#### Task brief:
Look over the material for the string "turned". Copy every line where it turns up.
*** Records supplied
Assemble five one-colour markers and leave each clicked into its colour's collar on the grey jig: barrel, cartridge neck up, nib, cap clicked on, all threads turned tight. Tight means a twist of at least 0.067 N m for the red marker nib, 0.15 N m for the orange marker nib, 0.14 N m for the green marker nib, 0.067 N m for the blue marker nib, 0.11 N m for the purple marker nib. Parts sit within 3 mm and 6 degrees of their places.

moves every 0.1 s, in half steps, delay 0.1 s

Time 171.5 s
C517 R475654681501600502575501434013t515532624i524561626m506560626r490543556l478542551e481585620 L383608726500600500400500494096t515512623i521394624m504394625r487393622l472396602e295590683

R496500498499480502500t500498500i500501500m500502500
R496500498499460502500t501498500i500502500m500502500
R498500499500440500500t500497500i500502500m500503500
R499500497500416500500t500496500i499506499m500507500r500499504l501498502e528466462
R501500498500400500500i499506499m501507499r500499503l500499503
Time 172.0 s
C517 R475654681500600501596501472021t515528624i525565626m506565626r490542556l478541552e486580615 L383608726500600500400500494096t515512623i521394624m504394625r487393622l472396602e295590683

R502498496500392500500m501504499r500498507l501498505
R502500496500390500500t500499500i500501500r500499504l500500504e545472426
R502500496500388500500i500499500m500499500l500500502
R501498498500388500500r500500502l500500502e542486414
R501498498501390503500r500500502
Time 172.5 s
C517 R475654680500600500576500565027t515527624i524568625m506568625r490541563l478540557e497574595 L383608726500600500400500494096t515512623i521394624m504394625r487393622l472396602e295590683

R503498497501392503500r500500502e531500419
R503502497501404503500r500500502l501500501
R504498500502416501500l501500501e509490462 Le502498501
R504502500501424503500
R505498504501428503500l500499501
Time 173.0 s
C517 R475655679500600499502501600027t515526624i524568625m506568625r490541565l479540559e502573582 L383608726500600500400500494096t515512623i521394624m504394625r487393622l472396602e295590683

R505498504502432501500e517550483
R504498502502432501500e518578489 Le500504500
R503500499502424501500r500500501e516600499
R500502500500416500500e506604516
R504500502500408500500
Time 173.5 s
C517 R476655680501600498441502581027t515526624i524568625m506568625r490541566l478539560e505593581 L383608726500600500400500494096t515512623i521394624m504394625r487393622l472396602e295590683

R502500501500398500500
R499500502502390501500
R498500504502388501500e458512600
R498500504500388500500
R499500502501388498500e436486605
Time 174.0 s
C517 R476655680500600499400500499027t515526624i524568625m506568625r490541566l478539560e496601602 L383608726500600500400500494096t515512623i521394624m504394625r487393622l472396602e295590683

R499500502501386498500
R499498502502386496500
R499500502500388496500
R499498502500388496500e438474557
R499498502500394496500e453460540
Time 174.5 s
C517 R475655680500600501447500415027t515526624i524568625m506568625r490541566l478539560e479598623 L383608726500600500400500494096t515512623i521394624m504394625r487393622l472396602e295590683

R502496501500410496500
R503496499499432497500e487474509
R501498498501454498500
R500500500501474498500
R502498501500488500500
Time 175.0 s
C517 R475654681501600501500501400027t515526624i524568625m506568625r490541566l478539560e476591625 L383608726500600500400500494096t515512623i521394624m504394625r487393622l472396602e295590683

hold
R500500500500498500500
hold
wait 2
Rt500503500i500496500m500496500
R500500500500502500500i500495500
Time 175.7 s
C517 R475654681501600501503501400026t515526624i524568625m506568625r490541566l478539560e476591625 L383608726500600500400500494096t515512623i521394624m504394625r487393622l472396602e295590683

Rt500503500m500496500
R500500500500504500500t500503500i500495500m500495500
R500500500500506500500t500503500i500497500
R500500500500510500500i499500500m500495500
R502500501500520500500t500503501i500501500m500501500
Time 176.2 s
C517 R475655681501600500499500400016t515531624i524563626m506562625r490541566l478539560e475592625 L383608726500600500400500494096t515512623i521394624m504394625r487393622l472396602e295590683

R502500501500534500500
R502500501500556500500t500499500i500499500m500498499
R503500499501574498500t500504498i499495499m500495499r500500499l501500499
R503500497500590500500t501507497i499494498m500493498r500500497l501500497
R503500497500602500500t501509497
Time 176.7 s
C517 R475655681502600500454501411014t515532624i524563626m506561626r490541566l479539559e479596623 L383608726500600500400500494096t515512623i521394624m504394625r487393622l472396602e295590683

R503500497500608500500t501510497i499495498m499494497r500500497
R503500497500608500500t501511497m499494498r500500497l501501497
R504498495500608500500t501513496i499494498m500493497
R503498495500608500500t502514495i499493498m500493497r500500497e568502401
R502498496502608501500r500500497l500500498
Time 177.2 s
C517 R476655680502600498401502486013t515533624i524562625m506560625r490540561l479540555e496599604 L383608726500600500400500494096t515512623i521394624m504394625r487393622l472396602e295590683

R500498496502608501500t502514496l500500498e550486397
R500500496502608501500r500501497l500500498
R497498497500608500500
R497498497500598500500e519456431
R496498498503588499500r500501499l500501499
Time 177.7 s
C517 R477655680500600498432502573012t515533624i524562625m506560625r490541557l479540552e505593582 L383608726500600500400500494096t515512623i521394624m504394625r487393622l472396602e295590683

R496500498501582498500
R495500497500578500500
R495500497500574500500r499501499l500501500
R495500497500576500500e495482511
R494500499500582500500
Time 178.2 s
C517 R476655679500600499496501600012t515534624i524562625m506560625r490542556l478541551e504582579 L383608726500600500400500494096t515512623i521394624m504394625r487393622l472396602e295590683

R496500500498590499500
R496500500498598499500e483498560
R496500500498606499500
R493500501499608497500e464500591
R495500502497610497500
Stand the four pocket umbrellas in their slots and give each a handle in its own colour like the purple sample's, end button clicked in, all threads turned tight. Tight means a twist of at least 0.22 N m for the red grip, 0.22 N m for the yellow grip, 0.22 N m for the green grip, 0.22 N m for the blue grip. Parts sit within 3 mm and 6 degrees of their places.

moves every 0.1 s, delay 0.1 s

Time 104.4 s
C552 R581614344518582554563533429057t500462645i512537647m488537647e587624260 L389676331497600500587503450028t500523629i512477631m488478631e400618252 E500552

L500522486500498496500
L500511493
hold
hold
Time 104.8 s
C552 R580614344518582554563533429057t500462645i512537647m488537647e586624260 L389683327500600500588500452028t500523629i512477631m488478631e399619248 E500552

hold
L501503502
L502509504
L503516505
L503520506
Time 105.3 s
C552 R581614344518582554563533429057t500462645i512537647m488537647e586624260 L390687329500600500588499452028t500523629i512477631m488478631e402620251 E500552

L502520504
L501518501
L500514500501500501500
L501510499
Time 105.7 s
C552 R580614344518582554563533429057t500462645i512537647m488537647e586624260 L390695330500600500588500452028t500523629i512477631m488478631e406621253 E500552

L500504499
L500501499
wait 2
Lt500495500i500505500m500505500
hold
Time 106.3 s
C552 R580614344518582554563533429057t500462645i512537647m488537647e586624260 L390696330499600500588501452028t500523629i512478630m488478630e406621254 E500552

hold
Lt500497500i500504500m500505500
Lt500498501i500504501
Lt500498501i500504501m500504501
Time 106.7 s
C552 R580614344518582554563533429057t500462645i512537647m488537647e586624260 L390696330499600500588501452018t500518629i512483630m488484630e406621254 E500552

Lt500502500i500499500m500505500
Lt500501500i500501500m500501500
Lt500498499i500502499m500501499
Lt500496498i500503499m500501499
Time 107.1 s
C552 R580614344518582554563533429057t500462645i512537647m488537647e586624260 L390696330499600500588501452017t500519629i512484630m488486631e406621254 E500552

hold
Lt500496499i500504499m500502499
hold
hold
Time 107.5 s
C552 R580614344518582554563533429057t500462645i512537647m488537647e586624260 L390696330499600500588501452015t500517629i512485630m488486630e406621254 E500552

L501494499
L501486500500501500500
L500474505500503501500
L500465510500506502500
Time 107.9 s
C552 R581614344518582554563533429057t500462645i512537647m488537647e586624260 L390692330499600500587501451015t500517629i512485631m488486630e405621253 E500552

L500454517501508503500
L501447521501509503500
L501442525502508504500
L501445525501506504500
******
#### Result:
Assemble five one-colour markers and leave each clicked into its colour's collar on the grey jig: barrel, cartridge neck up, nib, cap clicked on, all threads turned tight. Tight means a twist of at least 0.067 N m for the red marker nib, 0.15 N m for the orange marker nib, 0.14 N m for the green marker nib, 0.067 N m for the blue marker nib, 0.11 N m for the purple marker nib. Parts sit within 3 mm and 6 degrees of their places.
Stand the four pocket umbrellas in their slots and give each a handle in its own colour like the purple sample's, end button clicked in, all threads turned tight. Tight means a twist of at least 0.22 N m for the red grip, 0.22 N m for the yellow grip, 0.22 N m for the green grip, 0.22 N m for the blue grip. Parts sit within 3 mm and 6 degrees of their places.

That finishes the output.